Shortcuts (host side only)

• "resolution" (string)
  • Compat way to express both "width" and "height"
  • Example: "1280x720"

3.4. Configure: One-Off Configuration

The "configure" key includes a list of parameters that are used to call MediaCodec.configure(), including the dictionary values passed into a MediaFormat object.
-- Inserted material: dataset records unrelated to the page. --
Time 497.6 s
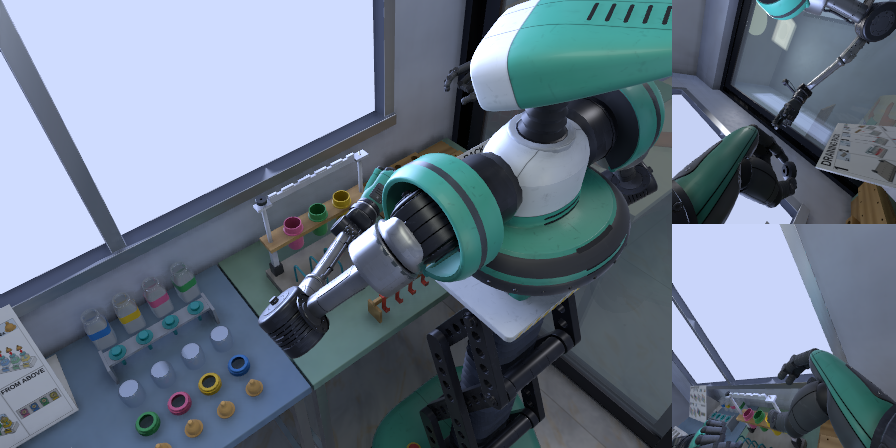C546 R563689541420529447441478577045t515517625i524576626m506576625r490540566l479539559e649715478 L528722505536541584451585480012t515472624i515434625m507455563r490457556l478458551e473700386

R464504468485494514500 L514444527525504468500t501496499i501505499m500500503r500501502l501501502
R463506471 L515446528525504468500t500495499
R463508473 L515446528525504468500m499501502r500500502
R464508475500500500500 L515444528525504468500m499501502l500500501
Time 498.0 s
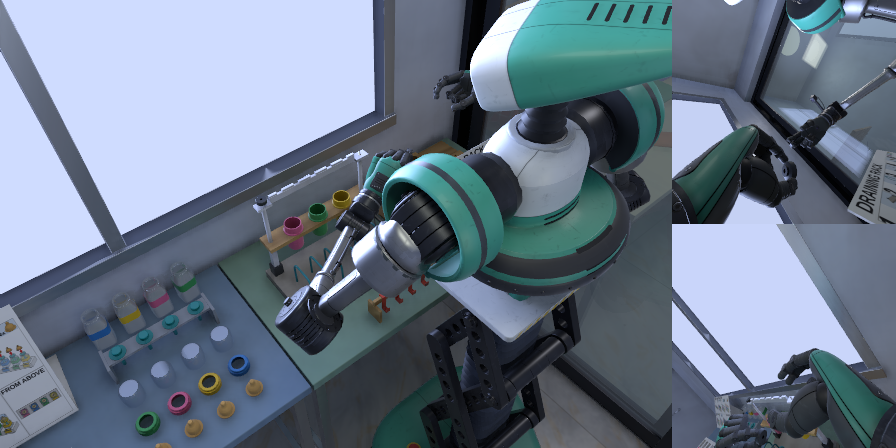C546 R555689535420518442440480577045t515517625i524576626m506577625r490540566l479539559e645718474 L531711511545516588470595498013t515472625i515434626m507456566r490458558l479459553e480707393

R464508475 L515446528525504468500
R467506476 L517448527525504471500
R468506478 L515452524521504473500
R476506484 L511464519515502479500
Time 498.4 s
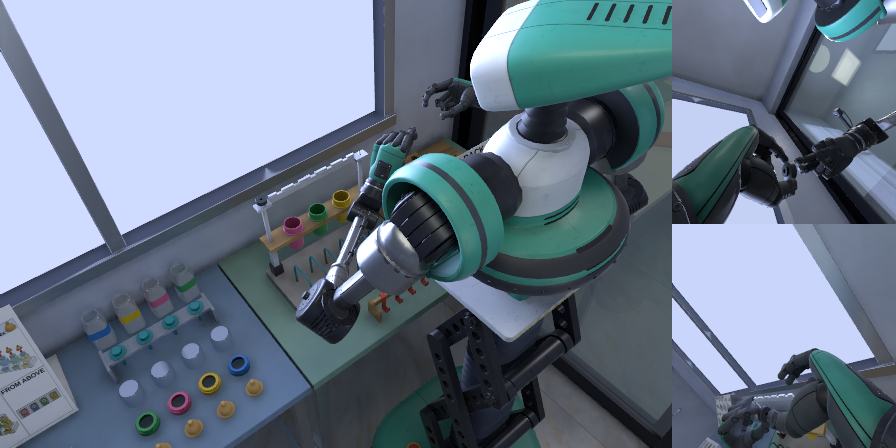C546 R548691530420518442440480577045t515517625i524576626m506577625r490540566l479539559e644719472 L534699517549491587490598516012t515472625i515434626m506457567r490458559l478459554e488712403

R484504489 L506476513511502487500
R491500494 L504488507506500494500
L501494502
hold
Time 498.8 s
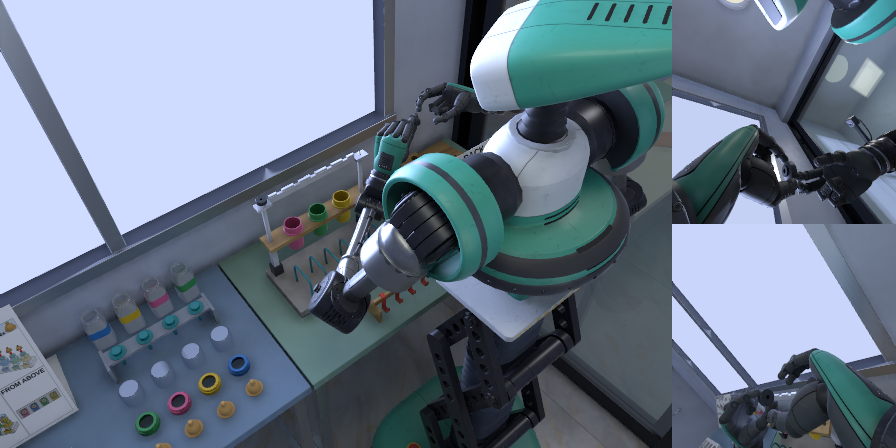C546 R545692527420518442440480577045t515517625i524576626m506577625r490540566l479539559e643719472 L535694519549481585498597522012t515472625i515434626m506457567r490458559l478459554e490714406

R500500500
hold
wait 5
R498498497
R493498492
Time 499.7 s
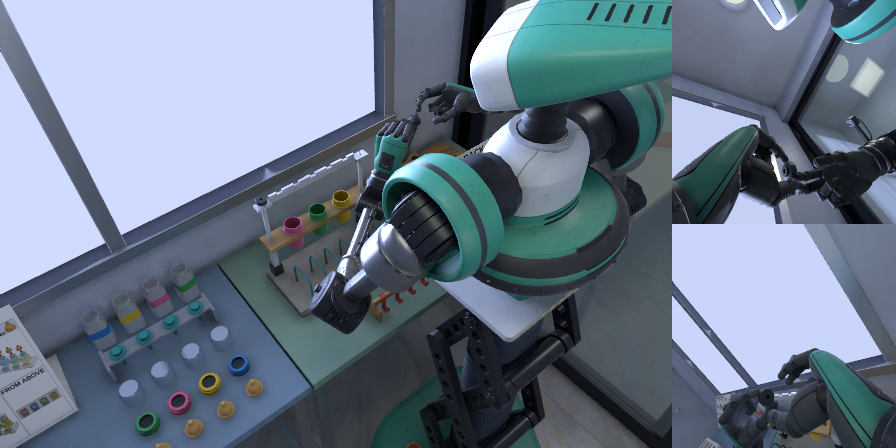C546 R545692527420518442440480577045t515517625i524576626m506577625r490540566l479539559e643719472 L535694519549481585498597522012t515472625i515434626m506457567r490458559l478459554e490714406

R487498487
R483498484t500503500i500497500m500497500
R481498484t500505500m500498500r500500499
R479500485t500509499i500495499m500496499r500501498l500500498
Format is dictionary("key", value) for well-known keys (str), and dictionary("key", ["type", value]) for unknown keys, where:

• "type" can be "int", "float", "long", "str", "bool", or "null"
• "value" depends on the value of "key" (for well-known keys) or the value of "type" (for unknown keys).

Note that, by using a dictionary keyed by MediaFormat key, we effectively force a single use of each key. This is fine as the same limitation is imposed by MediaFormat itself. Note also that parameters will be set in the MediaFormat in the exact order they are declared.

Well-Known Fields

• "codec" (string)

  • Required
  • Value that will be passed to MediaCodec.createByCodecName()
  • This allows fully specifying the encoder
  • Example: "OMX.google.h264.encoder" or "c2.exynos.h264.encoder"

• "encode" (bool)

  • optional
  • Whether to run an encoder (otherwise it will run a decoder)
  • Default: true

• "surface" (bool)

  • optional
  • Whether to use Surface instead of ByteBuffer as encoder input or decoder output
  • Default: false

MediaFormat Parameters

Any key that can be set in the MediaFormat dictionary can be passed here (all optional):

• "mime" - See KEY_MIME in MediaFormat

  • Example: "video/avc"

• "max-input-size" - See KEY_MAX_INPUT_SIZE in MediaFormat

  • Type: int
  • Maximum size of a buffer of input data

• "bitrate" - See KEY_BIT_RATE in MediaFormat

  • Type: int
  • Desired bitrate in bits/second
  • Example: 2000000 (2 Mbps)

• "bitrate-mode" - See KEY_BITRATE_MODE in MediaFormat

  • Type: int or string
  • Bitrate mode (aka rc_mode)
  • Values: any of the BITRATE_MODE_* values in MediaCodecInfo.EncoderCapabilities
  • See shortcuts section below for string aliases

• "durationUs" - See KEY_DURATION in MediaFormat

  • Type: long
  • Duration of the content (in microseconds)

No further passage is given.